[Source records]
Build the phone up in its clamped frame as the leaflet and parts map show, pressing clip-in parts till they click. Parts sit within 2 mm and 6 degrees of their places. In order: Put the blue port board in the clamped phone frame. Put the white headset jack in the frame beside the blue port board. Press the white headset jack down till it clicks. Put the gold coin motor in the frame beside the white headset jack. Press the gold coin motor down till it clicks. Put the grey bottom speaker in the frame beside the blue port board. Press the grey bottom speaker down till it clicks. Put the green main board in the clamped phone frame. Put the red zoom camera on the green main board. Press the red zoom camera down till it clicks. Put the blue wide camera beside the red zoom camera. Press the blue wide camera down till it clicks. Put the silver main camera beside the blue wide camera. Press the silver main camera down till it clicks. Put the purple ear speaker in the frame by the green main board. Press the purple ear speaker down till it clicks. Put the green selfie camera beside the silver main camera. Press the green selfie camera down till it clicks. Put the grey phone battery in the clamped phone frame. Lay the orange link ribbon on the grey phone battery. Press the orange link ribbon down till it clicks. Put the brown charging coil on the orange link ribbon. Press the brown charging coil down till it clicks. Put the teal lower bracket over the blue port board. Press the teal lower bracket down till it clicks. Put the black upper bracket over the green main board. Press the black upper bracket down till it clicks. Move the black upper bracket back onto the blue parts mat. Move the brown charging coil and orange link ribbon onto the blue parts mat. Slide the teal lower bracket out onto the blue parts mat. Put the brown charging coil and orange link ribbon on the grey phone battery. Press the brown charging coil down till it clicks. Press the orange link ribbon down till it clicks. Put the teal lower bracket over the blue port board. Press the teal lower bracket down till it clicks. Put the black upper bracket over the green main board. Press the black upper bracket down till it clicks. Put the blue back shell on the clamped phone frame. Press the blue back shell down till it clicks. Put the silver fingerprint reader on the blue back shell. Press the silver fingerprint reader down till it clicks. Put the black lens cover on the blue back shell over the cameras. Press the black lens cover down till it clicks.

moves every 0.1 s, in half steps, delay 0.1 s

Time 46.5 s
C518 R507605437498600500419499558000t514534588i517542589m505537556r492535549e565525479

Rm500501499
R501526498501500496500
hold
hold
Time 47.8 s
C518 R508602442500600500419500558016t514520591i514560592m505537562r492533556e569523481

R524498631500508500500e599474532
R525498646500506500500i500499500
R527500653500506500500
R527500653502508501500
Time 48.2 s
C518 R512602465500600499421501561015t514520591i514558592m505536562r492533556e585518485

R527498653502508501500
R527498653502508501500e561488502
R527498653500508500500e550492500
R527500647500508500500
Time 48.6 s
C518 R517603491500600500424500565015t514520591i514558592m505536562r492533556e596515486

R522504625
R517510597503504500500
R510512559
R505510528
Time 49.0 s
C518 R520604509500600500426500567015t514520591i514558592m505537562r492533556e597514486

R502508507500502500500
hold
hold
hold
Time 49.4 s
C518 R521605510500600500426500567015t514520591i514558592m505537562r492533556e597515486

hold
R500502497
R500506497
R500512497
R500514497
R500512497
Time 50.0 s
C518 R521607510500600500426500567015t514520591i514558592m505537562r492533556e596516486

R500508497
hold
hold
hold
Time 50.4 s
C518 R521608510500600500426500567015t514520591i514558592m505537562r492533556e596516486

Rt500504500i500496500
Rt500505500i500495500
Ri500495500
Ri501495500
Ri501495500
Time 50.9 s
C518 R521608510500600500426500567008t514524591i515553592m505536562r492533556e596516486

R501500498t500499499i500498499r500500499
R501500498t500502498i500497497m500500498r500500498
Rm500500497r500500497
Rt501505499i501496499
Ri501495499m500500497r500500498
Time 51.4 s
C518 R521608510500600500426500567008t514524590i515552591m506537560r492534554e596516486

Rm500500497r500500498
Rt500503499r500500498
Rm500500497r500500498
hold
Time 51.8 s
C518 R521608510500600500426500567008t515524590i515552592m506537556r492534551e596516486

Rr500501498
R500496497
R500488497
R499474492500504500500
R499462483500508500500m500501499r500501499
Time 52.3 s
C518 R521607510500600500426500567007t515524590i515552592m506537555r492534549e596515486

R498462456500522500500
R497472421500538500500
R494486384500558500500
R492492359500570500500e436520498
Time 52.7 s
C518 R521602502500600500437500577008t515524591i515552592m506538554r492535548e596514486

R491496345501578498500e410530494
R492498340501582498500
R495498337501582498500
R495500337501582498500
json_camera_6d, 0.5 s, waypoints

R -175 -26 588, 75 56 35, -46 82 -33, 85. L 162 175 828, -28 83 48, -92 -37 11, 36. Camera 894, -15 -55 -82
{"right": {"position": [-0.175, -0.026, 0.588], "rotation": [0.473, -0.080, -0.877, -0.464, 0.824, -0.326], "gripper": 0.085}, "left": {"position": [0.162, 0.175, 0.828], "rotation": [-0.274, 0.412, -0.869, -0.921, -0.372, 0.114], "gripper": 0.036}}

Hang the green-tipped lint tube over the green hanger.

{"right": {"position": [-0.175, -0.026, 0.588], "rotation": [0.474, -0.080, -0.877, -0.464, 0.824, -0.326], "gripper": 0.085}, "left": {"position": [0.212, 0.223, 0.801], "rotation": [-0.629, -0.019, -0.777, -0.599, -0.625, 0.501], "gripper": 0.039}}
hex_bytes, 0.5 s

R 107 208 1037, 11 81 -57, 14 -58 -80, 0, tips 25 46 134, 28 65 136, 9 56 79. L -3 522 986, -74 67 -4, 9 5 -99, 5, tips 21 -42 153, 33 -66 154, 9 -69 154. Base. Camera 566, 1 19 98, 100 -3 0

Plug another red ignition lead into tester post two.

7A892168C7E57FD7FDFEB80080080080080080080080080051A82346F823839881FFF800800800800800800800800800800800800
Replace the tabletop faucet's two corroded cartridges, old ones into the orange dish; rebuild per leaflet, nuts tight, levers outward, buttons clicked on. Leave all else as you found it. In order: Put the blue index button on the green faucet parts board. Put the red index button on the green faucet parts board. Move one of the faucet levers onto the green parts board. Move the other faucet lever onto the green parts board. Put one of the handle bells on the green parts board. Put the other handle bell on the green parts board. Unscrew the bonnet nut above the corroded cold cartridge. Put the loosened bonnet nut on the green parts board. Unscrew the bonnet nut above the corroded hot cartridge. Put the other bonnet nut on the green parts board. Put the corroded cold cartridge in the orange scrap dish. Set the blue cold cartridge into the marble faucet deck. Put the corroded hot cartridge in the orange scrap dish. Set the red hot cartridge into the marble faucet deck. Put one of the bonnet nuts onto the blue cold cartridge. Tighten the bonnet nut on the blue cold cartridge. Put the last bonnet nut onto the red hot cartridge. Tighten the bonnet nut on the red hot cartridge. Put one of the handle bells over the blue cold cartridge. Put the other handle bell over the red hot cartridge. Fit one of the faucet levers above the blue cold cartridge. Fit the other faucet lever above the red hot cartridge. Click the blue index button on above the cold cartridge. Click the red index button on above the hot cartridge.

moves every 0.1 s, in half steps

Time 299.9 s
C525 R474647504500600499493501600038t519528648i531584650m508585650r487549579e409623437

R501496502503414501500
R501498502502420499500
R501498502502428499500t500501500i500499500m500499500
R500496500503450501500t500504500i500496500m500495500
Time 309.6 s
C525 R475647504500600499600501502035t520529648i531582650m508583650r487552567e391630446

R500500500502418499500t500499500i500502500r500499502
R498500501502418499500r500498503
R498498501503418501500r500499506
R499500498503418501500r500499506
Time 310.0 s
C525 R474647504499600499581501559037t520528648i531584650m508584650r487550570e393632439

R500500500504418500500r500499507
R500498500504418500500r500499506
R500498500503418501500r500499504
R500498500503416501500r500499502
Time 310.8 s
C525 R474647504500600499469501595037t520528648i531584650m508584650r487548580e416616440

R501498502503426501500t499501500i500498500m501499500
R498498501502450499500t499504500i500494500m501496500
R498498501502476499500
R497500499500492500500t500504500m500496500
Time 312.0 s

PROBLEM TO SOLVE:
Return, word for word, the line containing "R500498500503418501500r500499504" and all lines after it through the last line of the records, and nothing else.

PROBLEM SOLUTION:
R500498500503418501500r500499504
R500498500503416501500r500499502
Time 310.8 s
C525 R474647504500600499469501595037t520528648i531584650m508584650r487548580e416616440

R501498502503426501500t499501500i500498500m501499500
R498498501502450499500t499504500i500494500m501496500
R498498501502476499500
R497500499500492500500t500504500m500496500
Time 312.0 s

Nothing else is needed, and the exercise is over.